本报记者 王湛
通讯员 俞艳芩
昨天,莫言、苏童、阿来、舒婷和麦家,在钱江新城的杭州图书馆跟读者进行了一场见面会。
这场见面会的主题,叫“文坛名家与新城人的对话”。
千里逢迎,高朋满座。作为远道而来的嘉宾,当然,每个人免不得先赞美一番杭州的美、钱江新城的妙。
“金珠银贝仿辉光,碧波千里映穿墙。西湖虽美旧时景,钱江处处新气象。”莫言更是为钱江新城赋诗一首。
他们还在主持人的“胁迫”下,硬着头皮给读者推荐了“照亮心灵的一本书”。然后你就发现,其实,每个作家,都有自己可爱又窘迫的“软肋”。
舒婷:我叫“书亭”,别人以为我卖书报
舒婷的《致橡树》,写于1977年。当时她25岁,一举成名。
舒婷今年60岁,已经是当外婆的人。
“您现在有什么新诗可以介绍给我们吗?”主持人发问。
“作为一个文化写作人,我比较本分的是,我经常会跟我的老读者交流;我也感到非常幸福的是,几代读者都还记得我,给予我支持和关注。”舒婷聪明地转换了话题。
于是,主持人从口袋里,掏出了几张A4纸,“我想请您给我们朗诵下《致橡树》,好吗?我怕您自己也记不住,所以我就打印出来了。”
舒婷急忙摆手说:“我从来不朗诵诗歌,我的闽南普通话太难听了。以前麦家对我说,你把普通话学好了再写诗吧。
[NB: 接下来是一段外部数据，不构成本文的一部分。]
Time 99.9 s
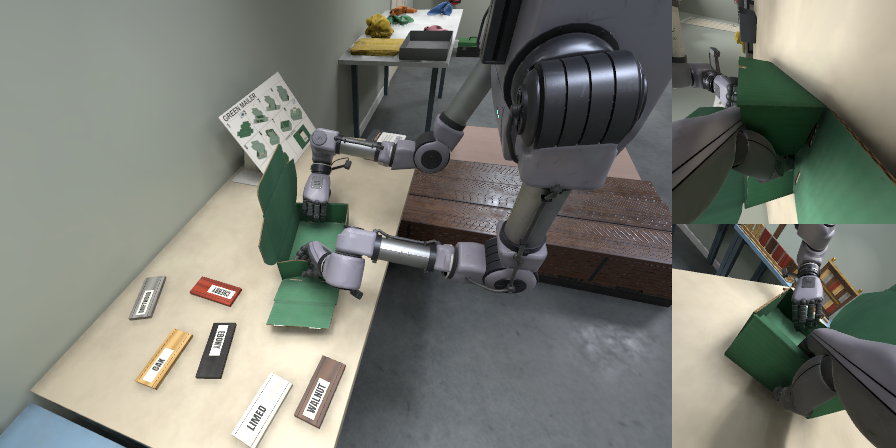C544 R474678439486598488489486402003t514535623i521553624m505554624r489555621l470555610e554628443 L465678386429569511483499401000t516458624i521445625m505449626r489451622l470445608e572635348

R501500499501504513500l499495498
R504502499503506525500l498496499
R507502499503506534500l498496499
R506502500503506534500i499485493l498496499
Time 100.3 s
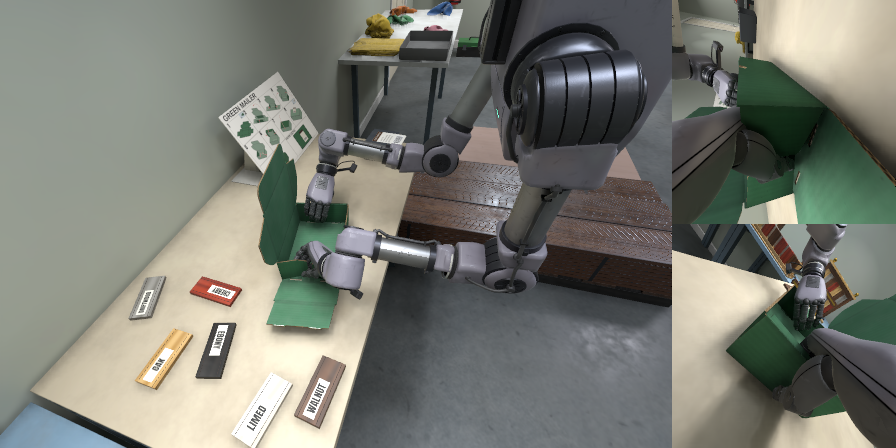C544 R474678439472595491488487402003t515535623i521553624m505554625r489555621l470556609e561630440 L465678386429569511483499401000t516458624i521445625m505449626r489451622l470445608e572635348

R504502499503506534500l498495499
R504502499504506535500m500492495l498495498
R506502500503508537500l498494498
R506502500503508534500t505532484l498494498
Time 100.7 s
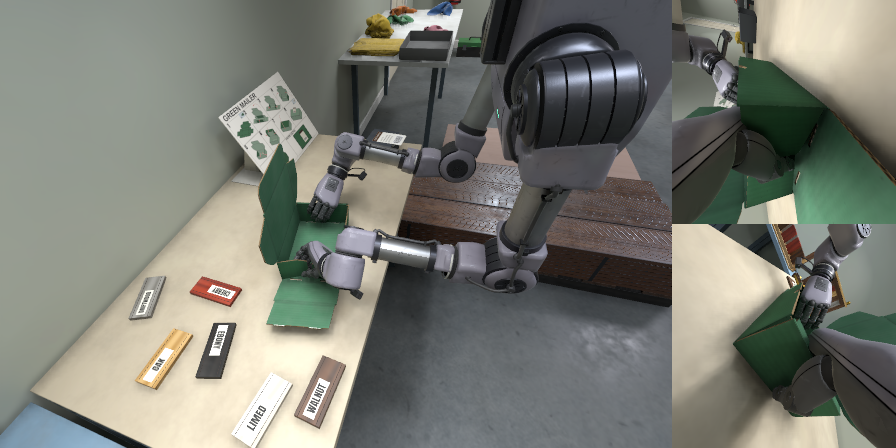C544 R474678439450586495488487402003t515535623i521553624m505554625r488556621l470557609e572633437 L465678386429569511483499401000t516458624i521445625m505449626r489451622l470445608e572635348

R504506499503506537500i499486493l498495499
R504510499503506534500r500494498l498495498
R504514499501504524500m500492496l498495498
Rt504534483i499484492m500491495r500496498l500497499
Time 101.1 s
”这句话逗得台下读者哄堂大笑。
舒婷更是趁机讲了笑话:“昨天,看到了漂流书亭,这个名字跟我有点谐音。以前我去一个陌生的环境,别人听说我叫‘书亭’,就以为我是卖书报的。他们就很高兴地说,你给我推荐几本畅销书吧。”
麦家:在影视和小说之间,我很“受罪”
主持人说,她要问麦家几个犀利的问题,“写小说跟写影视剧本,收入是不是有很大差异?写一集剧本,钱是多少?”
麦家挠挠头,皱了下眉,这是他习惯的动作。“村上春树说的,大庭广众之下,谈论美容,谈论健康,谈论钱,都是没有教养的事情。”
当然,这是开玩笑。他接下来说,“我现在写小说赚的钱,也不会比写电视剧少太多,我内心还是想写好小说,所以以后我可能剧本会不写了。”
这是因为,麦家说看到自己的小说改编的影视剧,会看得浑身发抖。“包括《听风者》,我看了以后真是哑然无语。这种感觉其实挺难受的,你们觉得我在影视和小说之间好像是游刃有余,其实我是很‘受罪’的。”